Is a Judicial Deposit Effective in Protecting the Debtor from Accruing Interest due to Payment Delays?
It is commonly believed that making a judicial deposit in dispute resolution shields the debtor from additional charges incurred by payment delays. This belief was supported by judicial precedents that had been prevailing until the end of 2022.
However, in the review of the Theme 677/STJ, the Higher Body of Superior Court of Justice established a new precedent overruling that previous understanding. It is now understood that if a judicial deposit is made not to settle the debt but to contest it, the debtor remains liable for interest and monetary adjustments if the dispute is unsuccessful. In such instances, it would be only necessary to deduct the already in the judicial account from the updated value, although that one is typically adjusted at significantly lower rates than other types of investments.
In practice, this change is substantial due to the massive differences between criteria for monetary adjustments in the Judiciary and those applied to judicial accounts. In other words, as the lawsuit progresses, the due amount tends to increase exponentially, at a rate much steeper than that applied to judicially deposited funds. Therefore, this can lead to a significative outstanding balance in the end of the process.
Given the profound impact of overruling previous rulings, it was expected that the Superior Court of Justice would give prospective effects to this decision, meaning it would affect only judicial deposits made after its publication. However, the Court recently decided to uphold the retroactive effects of the precedent, a decision that has faced considerably criticism within the legal community and that has already been challenged before the Brazilian Supreme Court. Thus, the discussion about the issue has not yet been finished, though the new precedent must currently be followed.
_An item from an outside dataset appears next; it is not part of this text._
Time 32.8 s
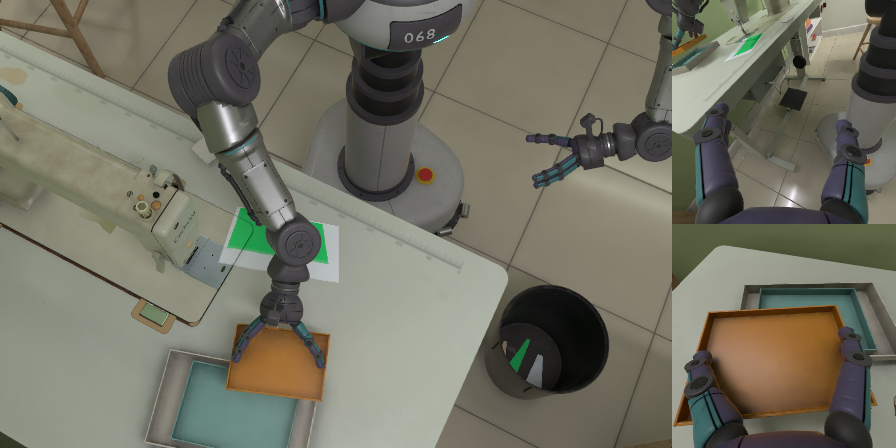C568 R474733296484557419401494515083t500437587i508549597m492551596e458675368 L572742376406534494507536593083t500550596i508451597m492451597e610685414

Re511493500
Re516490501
Although not explicitly mentioned in the precedent, it is expected that this new interpretation will not apply to the judicial deposits made to contest tax debts, as the Tax Code has specific legal provisions for such cases, and it is believed that the former understanding will continue to apply. Likewise, it is believed that the former rulings will continue to apply to deposits made in the form of payment into court, particularly considering the express caveat included in the new ruling. Lastly, the new precedent is also expected not to apply to labor debts, which are governed by specific rules and are not subject to the Superior Court of Justice precedents.
However, considering the ongoing controversies surrounding the new precedent, it is crucial to count with an expert legal advice before undertaking any judicial actions, in order to fully understand the risks associated with judicial deposits made to contest debts.